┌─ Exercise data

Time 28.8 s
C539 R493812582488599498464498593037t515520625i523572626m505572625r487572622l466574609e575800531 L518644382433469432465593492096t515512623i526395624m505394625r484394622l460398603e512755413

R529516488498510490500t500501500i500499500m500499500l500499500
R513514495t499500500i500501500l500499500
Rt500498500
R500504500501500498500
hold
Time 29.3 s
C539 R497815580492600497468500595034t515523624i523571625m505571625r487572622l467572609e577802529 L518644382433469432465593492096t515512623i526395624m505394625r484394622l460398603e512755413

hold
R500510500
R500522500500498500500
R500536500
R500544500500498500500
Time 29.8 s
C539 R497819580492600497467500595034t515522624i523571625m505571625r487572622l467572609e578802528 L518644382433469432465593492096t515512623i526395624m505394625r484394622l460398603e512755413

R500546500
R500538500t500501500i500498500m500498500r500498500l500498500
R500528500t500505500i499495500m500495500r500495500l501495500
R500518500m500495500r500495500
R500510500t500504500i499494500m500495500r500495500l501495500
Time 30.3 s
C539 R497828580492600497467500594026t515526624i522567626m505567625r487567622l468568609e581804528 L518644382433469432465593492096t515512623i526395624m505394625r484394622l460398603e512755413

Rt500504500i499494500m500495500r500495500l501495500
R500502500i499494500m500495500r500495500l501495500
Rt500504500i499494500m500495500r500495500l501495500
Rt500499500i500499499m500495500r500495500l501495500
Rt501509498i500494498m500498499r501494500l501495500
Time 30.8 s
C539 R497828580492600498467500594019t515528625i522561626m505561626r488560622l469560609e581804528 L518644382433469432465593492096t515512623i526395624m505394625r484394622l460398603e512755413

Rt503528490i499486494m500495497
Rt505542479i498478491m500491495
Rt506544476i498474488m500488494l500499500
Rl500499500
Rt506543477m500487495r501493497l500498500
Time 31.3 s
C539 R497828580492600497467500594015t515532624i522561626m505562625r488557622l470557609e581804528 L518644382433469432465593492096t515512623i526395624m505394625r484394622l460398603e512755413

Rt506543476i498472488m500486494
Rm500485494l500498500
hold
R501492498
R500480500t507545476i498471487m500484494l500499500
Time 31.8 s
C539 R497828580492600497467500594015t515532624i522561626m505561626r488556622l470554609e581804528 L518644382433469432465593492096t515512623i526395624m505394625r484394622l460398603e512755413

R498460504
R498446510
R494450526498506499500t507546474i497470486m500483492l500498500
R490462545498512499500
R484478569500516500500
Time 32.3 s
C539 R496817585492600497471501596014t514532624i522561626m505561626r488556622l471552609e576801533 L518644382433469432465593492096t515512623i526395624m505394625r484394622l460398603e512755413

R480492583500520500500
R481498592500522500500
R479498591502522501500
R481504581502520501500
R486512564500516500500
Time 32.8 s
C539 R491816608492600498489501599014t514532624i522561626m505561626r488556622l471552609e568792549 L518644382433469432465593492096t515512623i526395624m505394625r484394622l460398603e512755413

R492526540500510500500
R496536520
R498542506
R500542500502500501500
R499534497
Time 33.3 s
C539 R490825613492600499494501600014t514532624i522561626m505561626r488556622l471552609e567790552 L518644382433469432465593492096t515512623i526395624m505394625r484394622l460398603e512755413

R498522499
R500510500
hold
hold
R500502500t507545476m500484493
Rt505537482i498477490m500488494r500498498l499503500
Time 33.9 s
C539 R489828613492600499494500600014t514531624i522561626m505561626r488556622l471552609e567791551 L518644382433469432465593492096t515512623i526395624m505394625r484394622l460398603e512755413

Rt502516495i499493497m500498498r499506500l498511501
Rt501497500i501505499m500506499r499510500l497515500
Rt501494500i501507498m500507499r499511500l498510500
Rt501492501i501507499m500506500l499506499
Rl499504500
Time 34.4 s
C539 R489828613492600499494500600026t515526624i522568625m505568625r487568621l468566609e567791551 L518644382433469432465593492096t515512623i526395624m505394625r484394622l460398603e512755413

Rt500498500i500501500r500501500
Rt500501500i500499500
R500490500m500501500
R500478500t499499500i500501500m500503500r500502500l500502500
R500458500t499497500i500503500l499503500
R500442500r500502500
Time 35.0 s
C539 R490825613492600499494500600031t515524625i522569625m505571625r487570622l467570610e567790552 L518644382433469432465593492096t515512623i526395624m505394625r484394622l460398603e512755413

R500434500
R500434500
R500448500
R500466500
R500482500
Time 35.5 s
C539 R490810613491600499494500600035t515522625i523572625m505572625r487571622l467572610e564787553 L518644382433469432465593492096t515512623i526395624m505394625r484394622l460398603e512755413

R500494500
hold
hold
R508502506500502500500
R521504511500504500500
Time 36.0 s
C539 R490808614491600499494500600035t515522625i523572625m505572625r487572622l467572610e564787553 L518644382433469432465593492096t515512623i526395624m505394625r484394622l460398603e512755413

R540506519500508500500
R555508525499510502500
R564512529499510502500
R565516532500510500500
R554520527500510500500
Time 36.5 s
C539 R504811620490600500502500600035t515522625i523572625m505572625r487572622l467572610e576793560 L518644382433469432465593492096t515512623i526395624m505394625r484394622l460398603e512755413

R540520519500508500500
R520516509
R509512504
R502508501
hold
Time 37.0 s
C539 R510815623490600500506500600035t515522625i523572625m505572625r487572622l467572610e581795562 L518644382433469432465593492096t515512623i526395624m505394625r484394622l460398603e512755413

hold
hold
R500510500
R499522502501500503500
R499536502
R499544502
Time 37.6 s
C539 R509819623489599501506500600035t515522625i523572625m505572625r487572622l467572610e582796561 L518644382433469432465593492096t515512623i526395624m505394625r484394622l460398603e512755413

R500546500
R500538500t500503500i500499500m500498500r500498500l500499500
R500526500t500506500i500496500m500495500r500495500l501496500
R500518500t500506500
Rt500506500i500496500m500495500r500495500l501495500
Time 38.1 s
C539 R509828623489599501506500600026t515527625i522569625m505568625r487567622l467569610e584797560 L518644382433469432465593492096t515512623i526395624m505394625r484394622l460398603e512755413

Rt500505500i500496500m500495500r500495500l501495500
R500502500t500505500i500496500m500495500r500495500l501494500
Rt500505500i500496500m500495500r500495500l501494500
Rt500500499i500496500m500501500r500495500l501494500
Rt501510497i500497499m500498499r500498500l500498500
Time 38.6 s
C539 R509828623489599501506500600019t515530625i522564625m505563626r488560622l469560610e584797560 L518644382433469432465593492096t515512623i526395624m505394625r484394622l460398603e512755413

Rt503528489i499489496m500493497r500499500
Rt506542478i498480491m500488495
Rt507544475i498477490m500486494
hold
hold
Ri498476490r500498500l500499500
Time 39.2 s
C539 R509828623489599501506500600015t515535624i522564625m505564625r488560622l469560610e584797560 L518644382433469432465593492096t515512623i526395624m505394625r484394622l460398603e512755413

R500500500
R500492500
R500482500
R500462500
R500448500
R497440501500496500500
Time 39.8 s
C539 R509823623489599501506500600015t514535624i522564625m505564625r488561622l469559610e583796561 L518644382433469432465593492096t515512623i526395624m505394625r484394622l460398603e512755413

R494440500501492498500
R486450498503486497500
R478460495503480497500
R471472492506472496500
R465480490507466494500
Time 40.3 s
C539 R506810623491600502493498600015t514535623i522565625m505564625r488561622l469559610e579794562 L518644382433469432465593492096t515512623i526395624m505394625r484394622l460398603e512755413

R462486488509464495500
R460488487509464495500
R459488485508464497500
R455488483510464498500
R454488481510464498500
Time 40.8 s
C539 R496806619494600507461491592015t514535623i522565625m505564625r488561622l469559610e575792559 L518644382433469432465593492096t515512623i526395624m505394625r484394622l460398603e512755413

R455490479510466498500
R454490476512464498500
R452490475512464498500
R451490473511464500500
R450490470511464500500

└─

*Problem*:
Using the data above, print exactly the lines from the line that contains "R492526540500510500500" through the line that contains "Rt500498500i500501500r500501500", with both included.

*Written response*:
R492526540500510500500
R496536520
R498542506
R500542500502500501500
R499534497
Time 33.3 s
C539 R490825613492600499494501600014t514532624i522561626m505561626r488556622l471552609e567790552 L518644382433469432465593492096t515512623i526395624m505394625r484394622l460398603e512755413

R498522499
R500510500
hold
hold
R500502500t507545476m500484493
Rt505537482i498477490m500488494r500498498l499503500
Time 33.9 s
C539 R489828613492600499494500600014t514531624i522561626m505561626r488556622l471552609e567791551 L518644382433469432465593492096t515512623i526395624m505394625r484394622l460398603e512755413

Rt502516495i499493497m500498498r499506500l498511501
Rt501497500i501505499m500506499r499510500l497515500
Rt501494500i501507498m500507499r499511500l498510500
Rt501492501i501507499m500506500l499506499
Rl499504500
Time 34.4 s
C539 R489828613492600499494500600026t515526624i522568625m505568625r487568621l468566609e567791551 L518644382433469432465593492096t515512623i526395624m505394625r484394622l460398603e512755413

Rt500498500i500501500r500501500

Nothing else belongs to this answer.